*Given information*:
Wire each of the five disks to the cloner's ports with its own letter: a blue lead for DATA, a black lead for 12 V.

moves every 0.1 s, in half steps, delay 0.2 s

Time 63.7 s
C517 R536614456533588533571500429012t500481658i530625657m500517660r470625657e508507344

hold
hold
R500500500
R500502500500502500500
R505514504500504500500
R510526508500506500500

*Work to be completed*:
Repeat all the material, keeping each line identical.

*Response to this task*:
Wire each of the five disks to the cloner's ports with its own letter: a blue lead for DATA, a black lead for 12 V.

moves every 0.1 s, in half steps, delay 0.2 s

Time 63.7 s
C517 R536614456533588533571500429012t500481658i530625657m500517660r470625657e508507344

hold
hold
R500500500
R500502500500502500500
R505514504500504500500
R510526508500506500500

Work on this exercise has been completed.